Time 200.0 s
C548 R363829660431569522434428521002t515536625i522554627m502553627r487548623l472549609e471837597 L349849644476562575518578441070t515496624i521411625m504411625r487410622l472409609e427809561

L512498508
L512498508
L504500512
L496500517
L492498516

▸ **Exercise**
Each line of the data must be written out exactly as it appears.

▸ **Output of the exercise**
Time 200.0 s
C548 R363829660431569522434428521002t515536625i522554627m502553627r487548623l472549609e471837597 L349849644476562575518578441070t515496624i521411625m504411625r487410622l472409609e427809561

L512498508
L512498508
L504500512
L496500517
L492498516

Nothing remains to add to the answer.